# 2.9: Fitting a Conic Section Through n Points

What is the best ellipse passing near to the following \(16\) points?

\(( \ 1,50) \ (11,58) \ (20,63) \ (30,60)\)

\((42,59) \ (48,52) \ (54,46) \ (61,42)\)

\((61,19) \ (45,12) \ (35,10) \ (25,13)\)

\((17,17) \ (14,22) \ ( \ 5,29) \ ( \ 3,43)\)

This is answered by substituting each point \((x , y)\) in turn in the equation

\[ax^2 + 2hxy + by^2 + 2gx + 2fy + 1 = 0, \label{2.9.1} \tag{2.9.1}\]

thus obtaining 16 equations in the coefficients \(a\), \(h\), \(b\), \(g\), \(f\). (The constant term can be taken to be unity.) These are the equations of condition. The five normal equations can then be set up and solved to give those values for the coefficients that will result in the sum of the squares of the residuals being least, and it is in that sense that the "best" ellipse results. The details of the method are given in the chapter on numerical methods. The actual solution for the points given above is left as an exercise for the energetic.

It might be thought that we are now well on the way to doing some real orbital theory.

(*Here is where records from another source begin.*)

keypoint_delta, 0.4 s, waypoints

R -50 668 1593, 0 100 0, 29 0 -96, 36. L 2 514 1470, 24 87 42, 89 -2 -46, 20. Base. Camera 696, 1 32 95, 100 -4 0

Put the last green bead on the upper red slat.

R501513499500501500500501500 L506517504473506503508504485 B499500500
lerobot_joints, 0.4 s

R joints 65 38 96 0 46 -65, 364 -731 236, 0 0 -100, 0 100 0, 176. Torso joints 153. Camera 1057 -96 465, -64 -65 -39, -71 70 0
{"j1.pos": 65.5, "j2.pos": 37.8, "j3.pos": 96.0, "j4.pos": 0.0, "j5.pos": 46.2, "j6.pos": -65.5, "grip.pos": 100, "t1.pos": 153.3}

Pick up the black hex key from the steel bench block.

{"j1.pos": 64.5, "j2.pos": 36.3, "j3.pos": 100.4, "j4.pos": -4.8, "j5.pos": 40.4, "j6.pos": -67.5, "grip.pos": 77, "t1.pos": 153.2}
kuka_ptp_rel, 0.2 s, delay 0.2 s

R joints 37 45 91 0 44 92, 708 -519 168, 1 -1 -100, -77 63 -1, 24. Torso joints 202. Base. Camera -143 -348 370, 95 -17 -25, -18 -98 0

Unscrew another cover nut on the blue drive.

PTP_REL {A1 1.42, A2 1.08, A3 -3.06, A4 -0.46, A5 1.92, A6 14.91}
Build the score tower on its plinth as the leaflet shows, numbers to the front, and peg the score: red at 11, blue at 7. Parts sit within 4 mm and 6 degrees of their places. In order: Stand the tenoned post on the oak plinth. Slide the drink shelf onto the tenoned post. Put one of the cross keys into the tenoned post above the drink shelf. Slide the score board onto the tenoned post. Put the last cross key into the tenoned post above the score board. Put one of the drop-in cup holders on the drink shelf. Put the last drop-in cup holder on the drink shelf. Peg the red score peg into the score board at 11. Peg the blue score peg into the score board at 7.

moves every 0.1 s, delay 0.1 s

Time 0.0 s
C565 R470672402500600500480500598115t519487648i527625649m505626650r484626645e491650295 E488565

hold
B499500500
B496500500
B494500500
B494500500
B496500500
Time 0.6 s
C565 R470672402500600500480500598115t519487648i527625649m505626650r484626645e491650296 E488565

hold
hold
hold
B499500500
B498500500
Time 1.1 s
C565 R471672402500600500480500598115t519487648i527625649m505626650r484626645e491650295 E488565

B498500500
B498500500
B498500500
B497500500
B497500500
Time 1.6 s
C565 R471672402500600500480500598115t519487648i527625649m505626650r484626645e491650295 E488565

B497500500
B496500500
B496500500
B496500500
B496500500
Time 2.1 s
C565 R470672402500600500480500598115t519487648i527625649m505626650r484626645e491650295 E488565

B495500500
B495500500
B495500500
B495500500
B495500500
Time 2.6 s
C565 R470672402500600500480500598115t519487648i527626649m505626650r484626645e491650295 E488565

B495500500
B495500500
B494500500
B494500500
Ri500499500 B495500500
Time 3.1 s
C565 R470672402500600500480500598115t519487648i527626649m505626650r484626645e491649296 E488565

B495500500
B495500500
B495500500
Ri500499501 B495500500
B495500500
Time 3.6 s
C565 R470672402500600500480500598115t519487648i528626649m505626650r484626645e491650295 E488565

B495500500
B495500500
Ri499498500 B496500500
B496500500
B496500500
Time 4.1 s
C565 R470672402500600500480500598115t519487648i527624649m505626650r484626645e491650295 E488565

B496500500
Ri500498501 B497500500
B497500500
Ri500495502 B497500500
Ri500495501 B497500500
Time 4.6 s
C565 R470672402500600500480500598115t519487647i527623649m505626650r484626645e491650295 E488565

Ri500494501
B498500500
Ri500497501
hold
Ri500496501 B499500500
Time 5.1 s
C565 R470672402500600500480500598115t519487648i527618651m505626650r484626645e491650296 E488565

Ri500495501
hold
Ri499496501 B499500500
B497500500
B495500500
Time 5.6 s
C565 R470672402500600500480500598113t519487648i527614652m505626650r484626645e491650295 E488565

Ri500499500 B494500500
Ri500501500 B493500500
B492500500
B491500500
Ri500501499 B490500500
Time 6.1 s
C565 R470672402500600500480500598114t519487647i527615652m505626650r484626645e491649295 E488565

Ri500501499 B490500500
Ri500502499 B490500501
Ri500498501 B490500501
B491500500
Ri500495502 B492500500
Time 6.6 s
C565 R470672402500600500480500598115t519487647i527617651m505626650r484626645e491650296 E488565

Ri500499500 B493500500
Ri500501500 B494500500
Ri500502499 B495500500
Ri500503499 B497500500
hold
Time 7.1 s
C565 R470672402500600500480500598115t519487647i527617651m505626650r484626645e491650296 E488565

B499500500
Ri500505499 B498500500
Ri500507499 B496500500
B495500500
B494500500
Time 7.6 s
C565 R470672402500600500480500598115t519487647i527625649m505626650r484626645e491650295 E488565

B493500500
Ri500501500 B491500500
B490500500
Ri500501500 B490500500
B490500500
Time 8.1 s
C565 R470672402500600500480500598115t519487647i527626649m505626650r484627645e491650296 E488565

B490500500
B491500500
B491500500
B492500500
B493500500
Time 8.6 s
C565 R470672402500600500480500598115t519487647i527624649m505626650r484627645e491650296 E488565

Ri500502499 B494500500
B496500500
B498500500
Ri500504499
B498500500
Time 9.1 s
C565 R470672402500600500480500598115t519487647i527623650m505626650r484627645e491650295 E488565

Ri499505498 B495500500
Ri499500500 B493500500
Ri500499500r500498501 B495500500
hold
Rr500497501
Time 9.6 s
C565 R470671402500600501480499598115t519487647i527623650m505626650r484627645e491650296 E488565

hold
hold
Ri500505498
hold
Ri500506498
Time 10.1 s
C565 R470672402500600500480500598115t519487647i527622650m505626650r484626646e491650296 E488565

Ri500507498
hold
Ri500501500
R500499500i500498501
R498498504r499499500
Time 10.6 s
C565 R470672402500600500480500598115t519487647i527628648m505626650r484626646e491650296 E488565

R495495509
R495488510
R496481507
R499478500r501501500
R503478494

After all, suppose that we have several positions of a planet in orbit around the Sun, or several positions of the secondary component of a visual binary star with respect to its primary component; we can now fit an ellipse through these positions. However, in a real orbital situation we have some additional information as well as an additional constraint. The additional information is that, for each position, we also have a time. The constraint is that the orbit that we deduce must obey Kepler's second law of planetary motion - namely, that the radius vector sweeps out equal areas in equal times. We shall have to await Part II before we get around actually to computing orbits.